Hablando con liviandad, en las historias de cine hay tres maneras clásicas de entrar a Estados Unidos por primera vez, y con cada una de ellas se pre-configuran ciertas ideas en la mente del espectador. Si una película comienza con un personaje intentando ingresar a la «tierra de la libertad» por su frontera sur, seguramente las cámaras nos lleven a El Paso, Texas, la trama incluya falopa, acción, y al protagonista inmigrante lo personifique algún americano morocho, preferentemente mexicano, económicamente destruido y con pocas chances de esquivar los controles policiales. Otra opción de ingreso al imperio es por los cielos y en nave espacial. En este caso, más lejos del drama y escudados en la ciencia ficción, se edifica la excusa perfecta para legalizar su historia sangrienta y necesidad de vivir armados. La trama recorrerá barrios pudientes, nos pondrá en la piel de personajes que hasta esa invasión no atravesaban demasiada penuria y (dato muy difícil de comprobar o refutar) de seguro la película hará desfilar bochornosamente cuanta marca y producto ponga billete.
Finalmente, el tercer ingreso clásico a los Estados Unidos es por su costa este, entrando siempre ante la vista de la Estatua de la Libertad.

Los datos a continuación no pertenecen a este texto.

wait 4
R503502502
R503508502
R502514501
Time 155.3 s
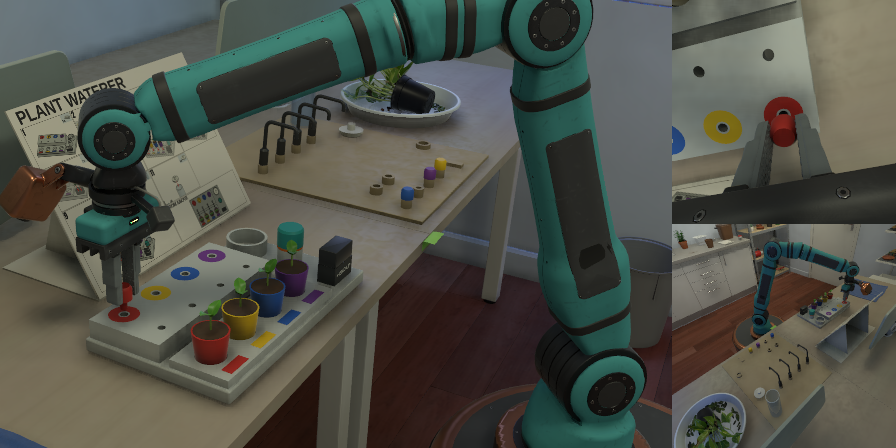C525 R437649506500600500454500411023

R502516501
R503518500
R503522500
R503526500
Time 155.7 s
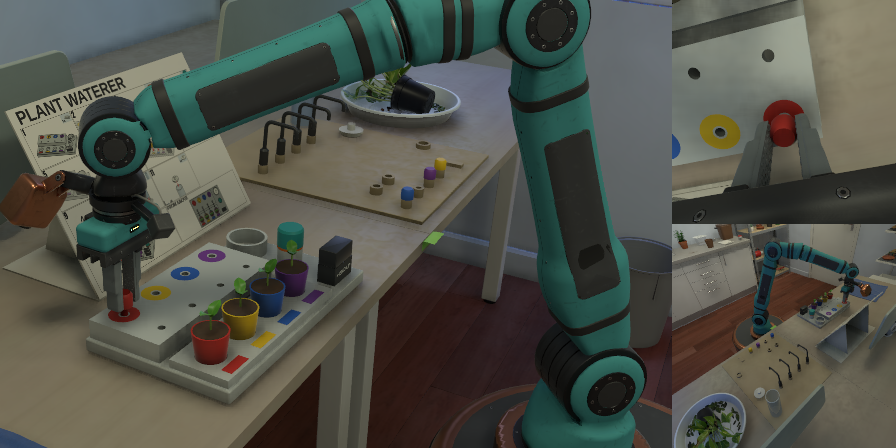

En este caso, inconscientemente nos preparamos para el drama, para revisar las entrañas del país más violento del planeta, y más allá de que también resulta difícil colarse por esta puerta principal, entendemos que esta vía de ingreso es la única que los estadounidenses toleran o de la que no pueden renegar.

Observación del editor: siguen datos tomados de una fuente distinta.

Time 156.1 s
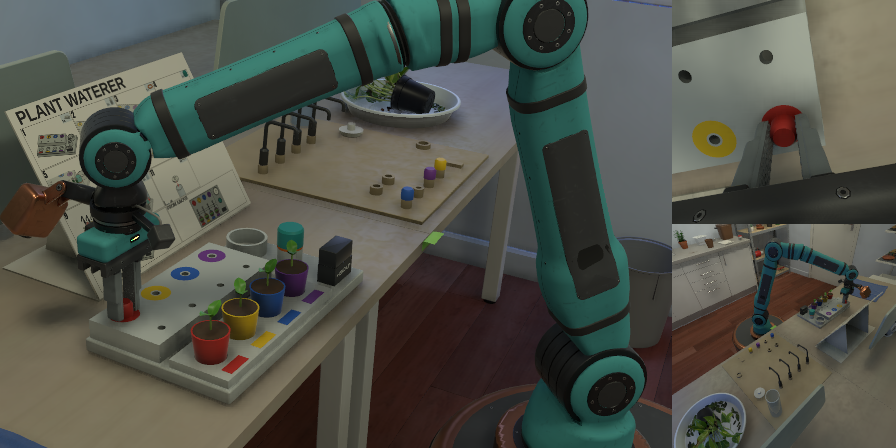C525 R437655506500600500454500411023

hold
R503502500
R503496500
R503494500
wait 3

La inmigrante del título, traducido pobremente al español como “El sueño de Ellis”, entra legalmente por el este, configurando a los Estados Unidos como esa tierra de oportunidades bonachona que cobija, como en este caso, a los que huyen de alguna guerra que seguramente los mismos yankis protagonizan en otra parte del planeta.

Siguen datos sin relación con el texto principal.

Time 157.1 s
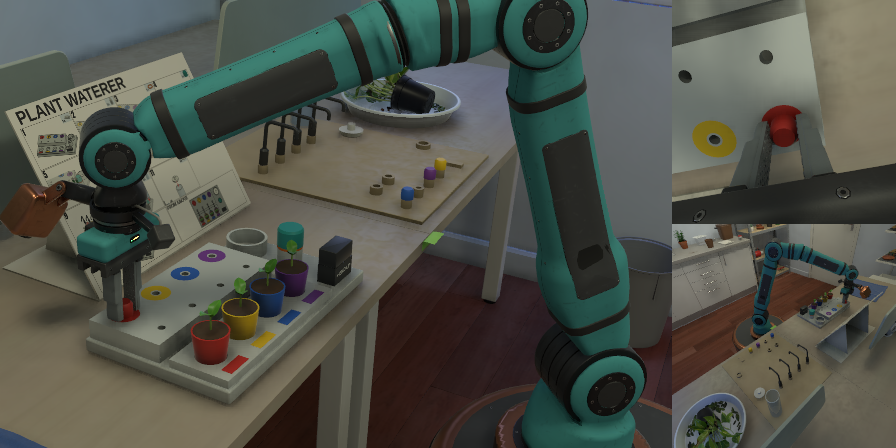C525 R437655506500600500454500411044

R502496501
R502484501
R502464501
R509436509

Sin más preludio, el director James Gray comienza con un plano general de la Estatua de la Libertad, la Isla de Ellis, y el océano de fondo que separa esos puertos brumosos y nostálgicos, de las costas lejanas y agitadas europeas. Es la posguerra, y ya seguimos los pasos de Marion Cotillard, personificando a una polaca que viene huyendo junto a su hermana en busca una vida mejor en América. La escena es la que nos contaron nuestros abuelos, pero allá en las puertas del norte, con un control más exhaustivo y siempre violento. James Gray pareciera no detenerse en esto último que señalamos, en esa violencia normalizada, pero ahí está, al igual que en la actualidad, cuando alguno que se fue de paseo a ese país regresa contando que en el aeropuerto lo pusieron en bolas, le quitaron los perfumes o alguna pertenencia, lo encerraron un largo rato, o directamente se la pudrieron por tener cara de turco, iraní o, según ellos, algún otro rasgo de terrorista. Lo cierto es que entrar a Estados Unidos por donde sea, es aceptar la violencia y la impunidad de un país que sólo a los ciegos o muy desesperados les puede parecer próspero y seguro.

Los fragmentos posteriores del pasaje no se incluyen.